Few of the first generation came directly from Africa. Instead, they arrived from the West Indies and other areas of European settlement. These "Atlantic Creoles" were often multilingual and had Spanish or Portuguese names. Sometimes they had mixtures of African and non-African ancestry.

During the very first years of slavery in the seventeenth century, blacks experienced a period of relative racial tolerance and flexibility that lasted until the 1660 s. A surprising number of Africans were allowed to own land or even purchase their freedom. Racial lines had not assumed the rigidity that they would subsequently acquire. White and black servants worked together, received the same punishments, and plotted escapes together. Blacks fathered about one third of all the illegitimate children born to white servant women. In 1677, at the end of Bacon's Rebellion (a revolt against Virginia's royal government), the last holdouts were 20 white indentured servants and 80 black slaves.

Beginning in the late 1660 s, colonists in the Chesapeake colonies of Maryland and Virginia imposed new laws that deprived blacks, free and slaves, of many rights and privileges. At the same time, they began to import thousands of slaves directly from Africa. Yet slavery remained dispersed and decentralized. Even the wealthiest Chesapeake planters tended to divide their estates into many separate quarters where small groups of slaves lived and worked.

In the South Carolina and Georgia low country, slavery was also remarkably fluid during the pioneering period. Black soldiers played an indispensable role in protecting the colonies against the Indians and the Spanish. White planters were heavily dependent on the knowledge and skills of African-born slaves in growing rice, raising cattle, and building irrigation canals. The meaning and outcome of the American Revolution was intimately tied to slavery.

Leaders of the patriot cause repeatedly argued that British policies would make the colonists slaves of the British. The colonists' emphasis on the danger of mass enslavement derived in part from the highly visible example of racial slavery. In 1774, George Washington explained that if the colonists' failed to aggressively assert their rights, then the British ministry "shall make us as tame and abject slaves, as the blacks we rule over with such arbitrary sway. " Both the British and the colonists believed that slaves could serve an important role during the Revolution.

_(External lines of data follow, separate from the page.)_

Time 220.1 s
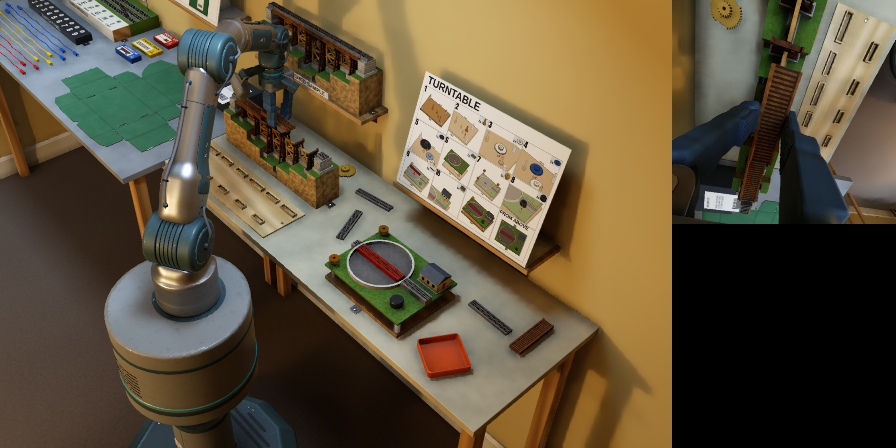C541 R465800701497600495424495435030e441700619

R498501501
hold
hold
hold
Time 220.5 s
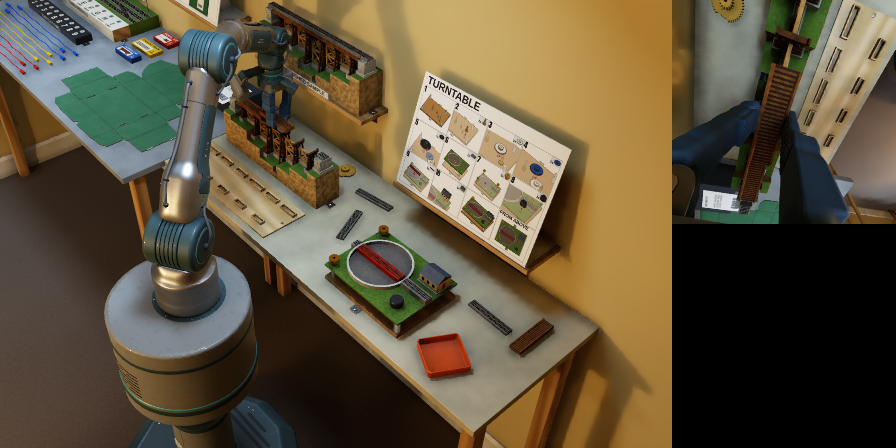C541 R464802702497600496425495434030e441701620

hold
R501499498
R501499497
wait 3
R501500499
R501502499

In April 1775, Lord Dunmore, the royal governor of Virginia, threatened that he would free the colony's slaves if the colonists resorted to force against his authority. In November, he promised freedom to all slaves belonging to rebels who would join "His Majesty's Troops. " Some 800 slaves joined British forces, some wearing the emblem "Liberty to the Slaves. " Meanwhile an American diplomat, Silas Deane, hatched a secret plan to incite slave insurrections in Jamaica. Two South Carolinians, John Laurens and his father Henry, persuaded Congress to unanimously approve a plan to recruit an army of 3000 slave troops to stop a British invasion of South Carolina and Georgia.

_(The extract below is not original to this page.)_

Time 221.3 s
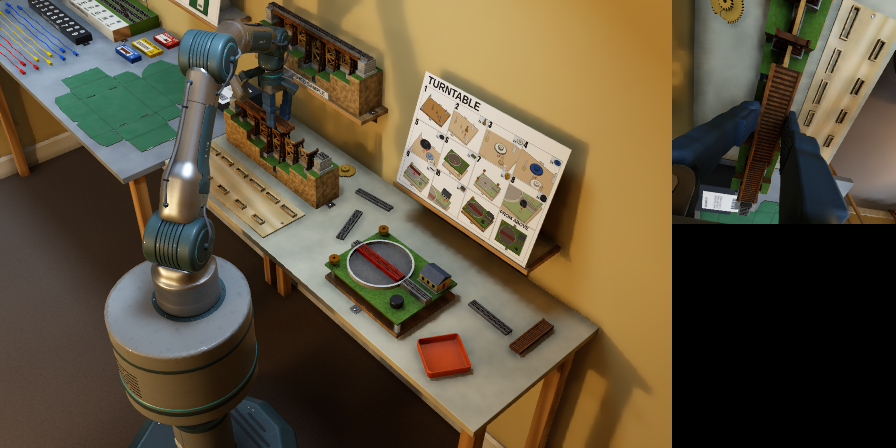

The federal government would compensate the slaves' owners and each black would, at the end of the war, be emancipated and receive $ 50. The South Carolina legislature rejected the plan, scuttling the proposal. In the end, however, and in contrast to the later Latin American wars of independence and the U. S. Civil War, neither the British nor the Americans proved willing to risk a full-scale social revolution by issuing an emancipation proclamation. As a result of the Revolution, a surprising number of slaves were manumitted, while thousands of others freed themselves by running away.

Georgia lost about a third of its slaves and South Carolina lost 25, 000. Yet despite these losses, slavery quickly recovered in the South. By 1810, South Carolina and Georgia had three times as many slaves as in 1770. The Revolution had contradictory consequences for slavery. In the South, slavery became more firmly entrenched. In the North, every state freed slaves as a result of court decisions or the enactment of gradual emancipation schemes.

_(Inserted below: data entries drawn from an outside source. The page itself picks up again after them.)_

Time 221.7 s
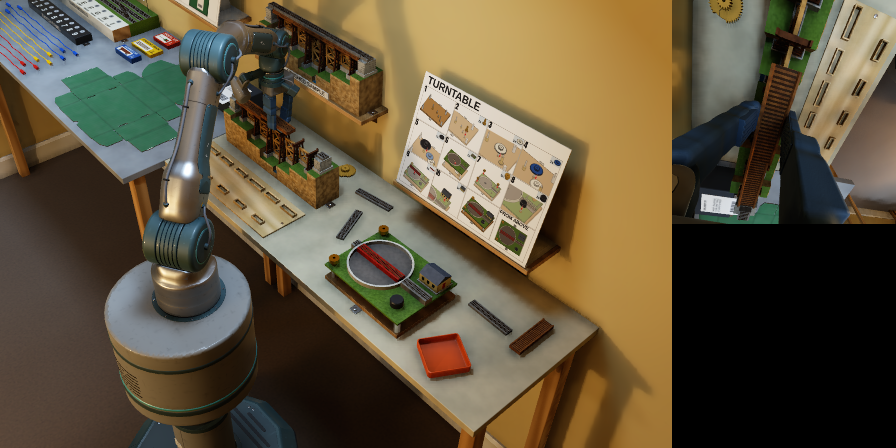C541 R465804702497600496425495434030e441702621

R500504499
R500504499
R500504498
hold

Yet even in the North, there was strong resistance to emancipation and freeing of slaves was accompanied by the emergence of a virulent form of racial prejudice. Worked Cite: Acts of the General Assembly of the State of South Carolina from 1791 to December 1794, Volume 1. Columbia, S. C. : D. & J.

J. Faust, State Printers, 1808. Wood, Peter H. Black, and Majority: Negroes in Colonial South Carolina from 1670 through the Stono Rebellion. New York: W. W.

Norton & Company, Inc. , 1974. Simon Middleton Slavery and Servitude in North America, 1607 - 1800 Jean M. West Slavery and Sanctuary in Colonial Florida J. A. Saco, Historia de la Escalvitud de la Raza Africana, Tomo II, pp. 80 - 82 CHRONOLOGY OF SLAVERY AND FREEDOM IN AMERICA Frederic Bancroft, Slave Trading in the Old South (1931); Jay Country, The Notorious Triangle: Rhode Island and the African Slave Trade, 1700 - 1807 (1981); James A.

Rally, The Transatlantic Slave Trade: A History (1981).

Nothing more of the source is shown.